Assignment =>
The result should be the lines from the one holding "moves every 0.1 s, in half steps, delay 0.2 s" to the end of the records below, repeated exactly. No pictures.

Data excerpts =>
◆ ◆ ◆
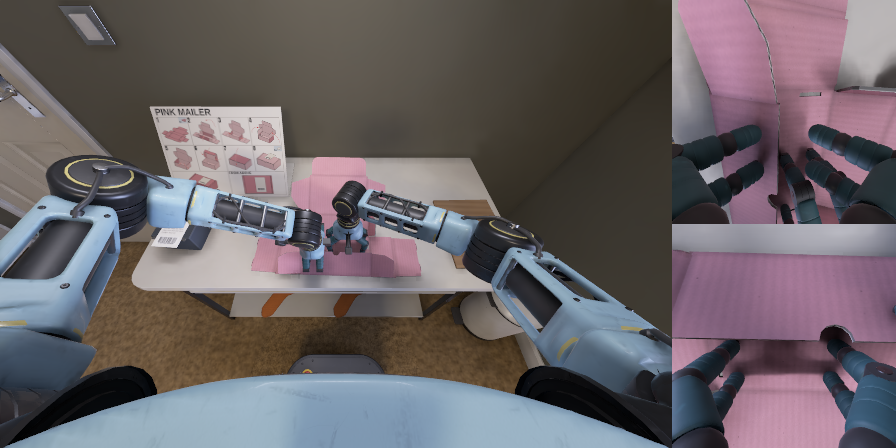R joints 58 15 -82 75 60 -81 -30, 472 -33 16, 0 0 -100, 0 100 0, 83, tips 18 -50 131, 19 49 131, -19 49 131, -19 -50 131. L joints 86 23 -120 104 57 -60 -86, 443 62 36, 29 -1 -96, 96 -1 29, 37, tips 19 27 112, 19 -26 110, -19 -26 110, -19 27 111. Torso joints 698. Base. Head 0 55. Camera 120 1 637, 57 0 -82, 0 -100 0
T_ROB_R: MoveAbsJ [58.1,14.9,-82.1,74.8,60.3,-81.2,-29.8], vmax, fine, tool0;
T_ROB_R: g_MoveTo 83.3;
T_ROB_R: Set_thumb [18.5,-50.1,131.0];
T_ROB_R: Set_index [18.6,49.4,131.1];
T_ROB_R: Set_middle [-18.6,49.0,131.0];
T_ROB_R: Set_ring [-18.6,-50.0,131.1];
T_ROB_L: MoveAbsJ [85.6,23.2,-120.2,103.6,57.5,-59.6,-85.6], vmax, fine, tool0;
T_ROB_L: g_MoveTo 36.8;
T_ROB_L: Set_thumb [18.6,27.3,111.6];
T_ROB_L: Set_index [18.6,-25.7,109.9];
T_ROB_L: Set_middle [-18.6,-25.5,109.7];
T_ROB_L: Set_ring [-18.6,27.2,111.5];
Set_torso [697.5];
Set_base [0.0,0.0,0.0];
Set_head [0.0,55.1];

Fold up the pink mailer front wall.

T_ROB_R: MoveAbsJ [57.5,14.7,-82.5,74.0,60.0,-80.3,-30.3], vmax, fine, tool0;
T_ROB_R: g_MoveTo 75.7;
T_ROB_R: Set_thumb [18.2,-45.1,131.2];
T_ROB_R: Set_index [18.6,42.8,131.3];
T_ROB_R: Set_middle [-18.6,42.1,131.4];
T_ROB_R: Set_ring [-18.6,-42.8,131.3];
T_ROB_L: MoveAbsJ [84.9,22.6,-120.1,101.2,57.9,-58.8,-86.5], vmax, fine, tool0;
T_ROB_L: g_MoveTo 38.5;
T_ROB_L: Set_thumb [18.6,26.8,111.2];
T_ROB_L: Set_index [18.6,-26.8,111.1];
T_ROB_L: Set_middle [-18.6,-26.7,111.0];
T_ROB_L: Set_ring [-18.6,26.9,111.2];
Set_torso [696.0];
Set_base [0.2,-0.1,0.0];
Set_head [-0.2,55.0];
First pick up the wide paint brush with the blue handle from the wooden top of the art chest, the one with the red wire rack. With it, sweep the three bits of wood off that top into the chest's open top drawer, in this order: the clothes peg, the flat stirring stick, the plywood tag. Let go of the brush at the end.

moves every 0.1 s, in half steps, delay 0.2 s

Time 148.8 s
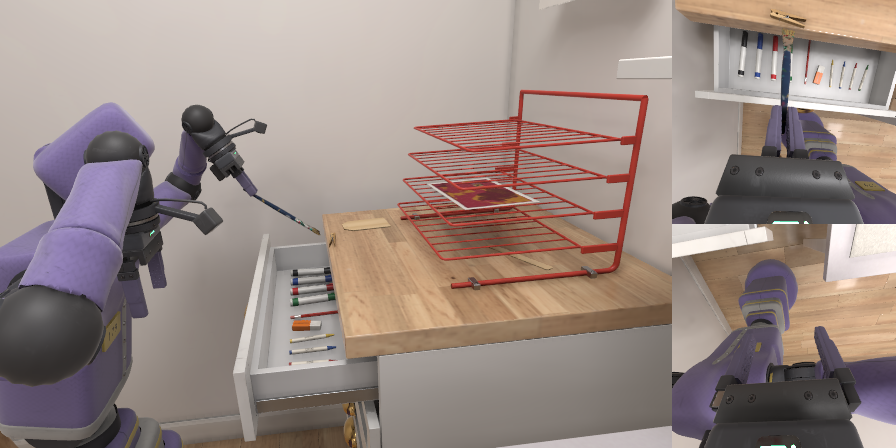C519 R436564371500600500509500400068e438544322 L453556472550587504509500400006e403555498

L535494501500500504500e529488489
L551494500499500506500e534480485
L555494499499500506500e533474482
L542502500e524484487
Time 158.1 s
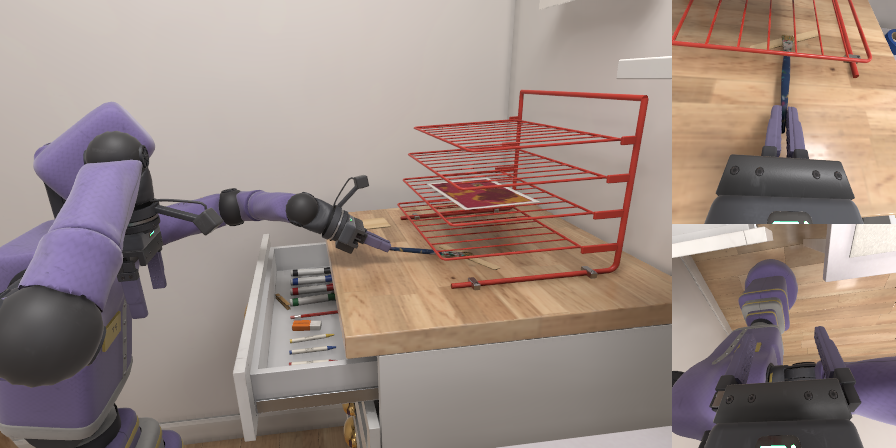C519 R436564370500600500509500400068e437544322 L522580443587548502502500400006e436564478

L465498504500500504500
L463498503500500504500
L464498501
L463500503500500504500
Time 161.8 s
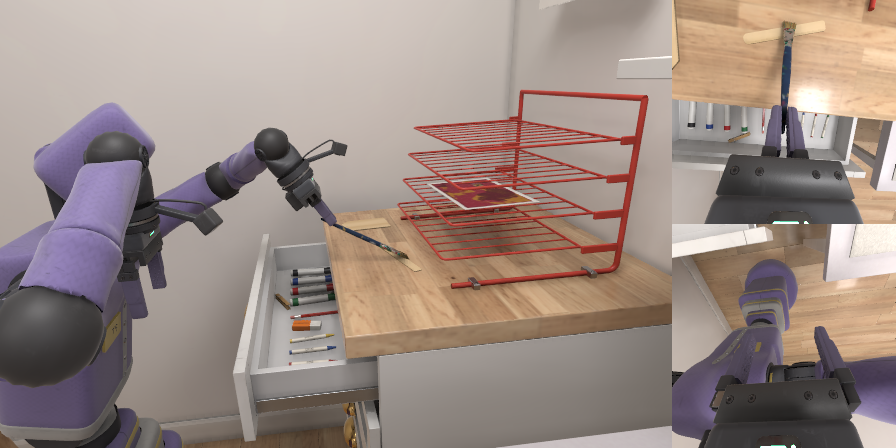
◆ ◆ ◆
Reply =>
moves every 0.1 s, in half steps, delay 0.2 s

Time 148.8 s
C519 R436564371500600500509500400068e438544322 L453556472550587504509500400006e403555498

L535494501500500504500e529488489
L551494500499500506500e534480485
L555494499499500506500e533474482
L542502500e524484487
Time 158.1 s
C519 R436564370500600500509500400068e437544322 L522580443587548502502500400006e436564478

L465498504500500504500
L463498503500500504500
L464498501
L463500503500500504500
Time 161.8 s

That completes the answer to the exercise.